= Charging data record =

Term in mobile telecommunications

For mobile telecommunications, the Charging Data Record (CDR) is, in 3GPP parlance, a formatted collection of information about a chargeable telecommunication event (making a phone call, using the Internet from your mobile device).

CDRs are used for user billing: a telecom provider transfers them from time to time in order to send bills to their users. CDRs are sent in GTP' messages, or saved in files and fetched with FTP protocol.

Information on chargeable events includes time of call set-up, duration of the call, amount of data transferred, etc. A separate CDR is generated for each party to be charged.

Entries on CDRs use a {category, usage} syntax.
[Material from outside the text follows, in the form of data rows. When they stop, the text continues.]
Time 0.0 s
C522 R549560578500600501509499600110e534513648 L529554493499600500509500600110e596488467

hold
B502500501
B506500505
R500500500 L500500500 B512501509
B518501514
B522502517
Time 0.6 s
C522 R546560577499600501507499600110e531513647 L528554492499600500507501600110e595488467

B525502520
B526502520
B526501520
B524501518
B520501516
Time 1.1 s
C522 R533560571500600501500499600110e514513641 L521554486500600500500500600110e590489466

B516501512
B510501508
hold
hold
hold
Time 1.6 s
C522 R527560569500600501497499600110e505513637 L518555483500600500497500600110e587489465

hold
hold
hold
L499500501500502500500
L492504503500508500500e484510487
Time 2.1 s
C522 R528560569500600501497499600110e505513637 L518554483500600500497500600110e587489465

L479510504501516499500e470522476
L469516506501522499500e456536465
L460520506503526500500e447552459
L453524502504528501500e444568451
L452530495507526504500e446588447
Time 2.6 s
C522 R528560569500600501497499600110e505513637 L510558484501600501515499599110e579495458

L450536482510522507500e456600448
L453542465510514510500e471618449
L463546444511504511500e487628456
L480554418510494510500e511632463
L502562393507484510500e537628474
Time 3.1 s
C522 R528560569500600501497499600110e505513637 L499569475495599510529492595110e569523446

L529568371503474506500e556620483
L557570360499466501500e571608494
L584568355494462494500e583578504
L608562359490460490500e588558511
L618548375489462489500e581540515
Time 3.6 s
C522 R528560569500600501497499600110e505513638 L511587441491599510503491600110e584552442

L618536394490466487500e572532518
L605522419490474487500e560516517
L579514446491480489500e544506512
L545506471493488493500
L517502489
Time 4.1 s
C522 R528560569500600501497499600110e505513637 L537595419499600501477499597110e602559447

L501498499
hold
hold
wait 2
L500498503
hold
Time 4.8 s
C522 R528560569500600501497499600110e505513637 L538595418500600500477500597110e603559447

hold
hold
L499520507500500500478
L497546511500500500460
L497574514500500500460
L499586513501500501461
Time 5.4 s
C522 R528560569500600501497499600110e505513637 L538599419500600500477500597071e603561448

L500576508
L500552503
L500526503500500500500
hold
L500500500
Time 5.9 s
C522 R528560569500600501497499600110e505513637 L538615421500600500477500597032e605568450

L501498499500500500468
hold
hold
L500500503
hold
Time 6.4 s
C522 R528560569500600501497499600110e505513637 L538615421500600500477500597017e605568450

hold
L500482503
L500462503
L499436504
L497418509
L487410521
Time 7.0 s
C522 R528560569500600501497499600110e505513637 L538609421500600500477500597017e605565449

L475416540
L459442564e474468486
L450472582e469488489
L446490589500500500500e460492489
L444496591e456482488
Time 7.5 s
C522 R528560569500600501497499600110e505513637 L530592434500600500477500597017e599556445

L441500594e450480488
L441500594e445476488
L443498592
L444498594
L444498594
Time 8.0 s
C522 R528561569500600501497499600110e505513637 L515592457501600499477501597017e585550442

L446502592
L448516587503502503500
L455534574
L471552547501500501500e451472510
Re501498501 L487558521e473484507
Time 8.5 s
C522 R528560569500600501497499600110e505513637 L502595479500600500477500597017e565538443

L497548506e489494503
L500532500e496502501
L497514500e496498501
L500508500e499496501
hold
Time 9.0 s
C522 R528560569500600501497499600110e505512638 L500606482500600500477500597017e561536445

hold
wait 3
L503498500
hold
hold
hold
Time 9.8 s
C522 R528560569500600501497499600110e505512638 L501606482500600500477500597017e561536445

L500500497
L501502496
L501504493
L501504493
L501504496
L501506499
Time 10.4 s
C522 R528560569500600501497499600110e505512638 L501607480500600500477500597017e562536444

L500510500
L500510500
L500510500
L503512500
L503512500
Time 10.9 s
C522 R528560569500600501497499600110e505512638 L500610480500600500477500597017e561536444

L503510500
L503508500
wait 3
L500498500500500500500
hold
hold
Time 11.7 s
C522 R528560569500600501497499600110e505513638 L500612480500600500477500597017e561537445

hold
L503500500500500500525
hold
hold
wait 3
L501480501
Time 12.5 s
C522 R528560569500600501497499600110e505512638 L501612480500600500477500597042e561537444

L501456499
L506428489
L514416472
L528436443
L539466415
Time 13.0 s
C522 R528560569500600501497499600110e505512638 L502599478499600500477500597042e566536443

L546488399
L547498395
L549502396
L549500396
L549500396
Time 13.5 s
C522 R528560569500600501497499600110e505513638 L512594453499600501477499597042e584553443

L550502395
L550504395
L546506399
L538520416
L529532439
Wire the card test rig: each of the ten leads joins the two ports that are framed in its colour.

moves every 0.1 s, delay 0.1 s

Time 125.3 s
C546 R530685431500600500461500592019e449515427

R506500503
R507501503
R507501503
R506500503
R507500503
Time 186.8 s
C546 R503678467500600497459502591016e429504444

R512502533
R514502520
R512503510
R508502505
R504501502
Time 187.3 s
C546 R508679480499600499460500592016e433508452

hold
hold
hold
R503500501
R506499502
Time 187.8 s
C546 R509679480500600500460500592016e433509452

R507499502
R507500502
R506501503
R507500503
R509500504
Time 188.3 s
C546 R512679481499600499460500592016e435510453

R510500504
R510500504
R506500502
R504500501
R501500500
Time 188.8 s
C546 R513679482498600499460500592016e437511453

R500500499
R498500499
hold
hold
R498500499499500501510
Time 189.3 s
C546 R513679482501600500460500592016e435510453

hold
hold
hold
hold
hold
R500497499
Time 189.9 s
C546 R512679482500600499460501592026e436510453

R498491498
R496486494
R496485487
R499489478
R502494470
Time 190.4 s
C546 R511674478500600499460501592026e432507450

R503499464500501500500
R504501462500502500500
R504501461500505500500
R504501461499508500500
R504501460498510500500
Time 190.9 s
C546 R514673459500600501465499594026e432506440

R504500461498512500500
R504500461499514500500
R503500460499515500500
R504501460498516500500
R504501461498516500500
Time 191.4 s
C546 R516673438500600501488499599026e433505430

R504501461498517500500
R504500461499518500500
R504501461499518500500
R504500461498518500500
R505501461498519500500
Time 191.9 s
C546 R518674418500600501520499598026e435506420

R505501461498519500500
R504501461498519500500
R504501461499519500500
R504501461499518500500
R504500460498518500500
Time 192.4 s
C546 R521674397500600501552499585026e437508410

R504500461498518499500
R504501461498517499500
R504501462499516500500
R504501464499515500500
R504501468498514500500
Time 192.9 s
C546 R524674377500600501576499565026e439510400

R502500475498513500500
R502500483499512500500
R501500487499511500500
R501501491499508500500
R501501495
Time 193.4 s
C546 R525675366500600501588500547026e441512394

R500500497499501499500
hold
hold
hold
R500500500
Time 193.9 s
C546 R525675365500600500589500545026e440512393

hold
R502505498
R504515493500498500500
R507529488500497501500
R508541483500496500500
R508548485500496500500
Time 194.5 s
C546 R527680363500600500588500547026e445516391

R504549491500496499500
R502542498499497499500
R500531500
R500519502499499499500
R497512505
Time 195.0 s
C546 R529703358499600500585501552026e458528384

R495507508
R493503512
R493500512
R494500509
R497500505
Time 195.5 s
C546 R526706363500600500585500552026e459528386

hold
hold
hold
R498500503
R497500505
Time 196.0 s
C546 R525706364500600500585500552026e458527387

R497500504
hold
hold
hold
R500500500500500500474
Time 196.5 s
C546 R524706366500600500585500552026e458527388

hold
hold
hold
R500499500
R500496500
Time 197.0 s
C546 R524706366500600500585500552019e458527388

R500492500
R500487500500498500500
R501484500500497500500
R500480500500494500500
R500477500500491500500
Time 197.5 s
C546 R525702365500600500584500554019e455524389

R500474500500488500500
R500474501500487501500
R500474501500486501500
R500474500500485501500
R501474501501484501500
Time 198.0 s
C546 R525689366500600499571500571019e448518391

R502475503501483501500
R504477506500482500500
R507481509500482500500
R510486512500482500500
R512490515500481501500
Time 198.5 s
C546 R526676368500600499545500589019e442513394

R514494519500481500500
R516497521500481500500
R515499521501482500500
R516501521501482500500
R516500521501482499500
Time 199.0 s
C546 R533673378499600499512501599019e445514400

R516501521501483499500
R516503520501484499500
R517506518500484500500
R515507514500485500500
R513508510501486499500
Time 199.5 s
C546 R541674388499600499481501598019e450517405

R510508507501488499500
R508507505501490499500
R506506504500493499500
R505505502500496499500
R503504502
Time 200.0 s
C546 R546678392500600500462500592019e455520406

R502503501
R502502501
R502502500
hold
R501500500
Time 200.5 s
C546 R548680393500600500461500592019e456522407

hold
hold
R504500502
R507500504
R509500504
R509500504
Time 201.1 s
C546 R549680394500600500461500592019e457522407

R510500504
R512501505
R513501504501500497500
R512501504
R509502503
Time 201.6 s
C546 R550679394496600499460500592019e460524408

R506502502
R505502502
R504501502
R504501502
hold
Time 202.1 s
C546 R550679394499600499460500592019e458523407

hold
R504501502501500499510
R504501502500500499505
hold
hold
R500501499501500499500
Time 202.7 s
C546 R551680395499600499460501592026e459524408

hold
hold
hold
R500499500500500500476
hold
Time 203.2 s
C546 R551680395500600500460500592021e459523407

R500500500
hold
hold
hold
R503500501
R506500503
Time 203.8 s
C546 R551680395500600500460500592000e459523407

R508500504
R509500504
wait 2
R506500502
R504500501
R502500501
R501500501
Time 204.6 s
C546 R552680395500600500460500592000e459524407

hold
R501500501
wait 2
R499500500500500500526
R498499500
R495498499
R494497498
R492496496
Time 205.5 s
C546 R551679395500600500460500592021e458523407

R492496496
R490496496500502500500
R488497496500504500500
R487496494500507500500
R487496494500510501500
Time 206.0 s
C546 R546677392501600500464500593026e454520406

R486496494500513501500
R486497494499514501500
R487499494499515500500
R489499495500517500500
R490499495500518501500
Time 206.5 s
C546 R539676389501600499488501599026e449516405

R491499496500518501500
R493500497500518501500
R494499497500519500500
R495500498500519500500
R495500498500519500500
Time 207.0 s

Usage units can be bits (e.g. user downloaded a 1MB movie), seconds (e.g. user downloaded 1 minute of a movie), or other units (e.g. user downloaded 1 movie).

==CDR type==
CDRs can be classified basically on two parameters
- The node at which they're generated: GGSN, SGSN, PGW, SGW, etc.
- The kind of service or activity they're charging : MBMS, Mobility, Location request etc.
As per the specifications the records are classified as follows :
- S-CDR
- SGW-CDR
- PGW-CDR
- eG-CDR
- M-CDR
- S-SMO-CDR
- LCS-MO-CDR
- LCS-NI-CDR
- S-MB-CDR
- G-MB-CDR
- MBMS-GW-CDR

==See also==
- Call detail record, the counterpart for Circuit Switch service usage. Also abbreviated as CDR.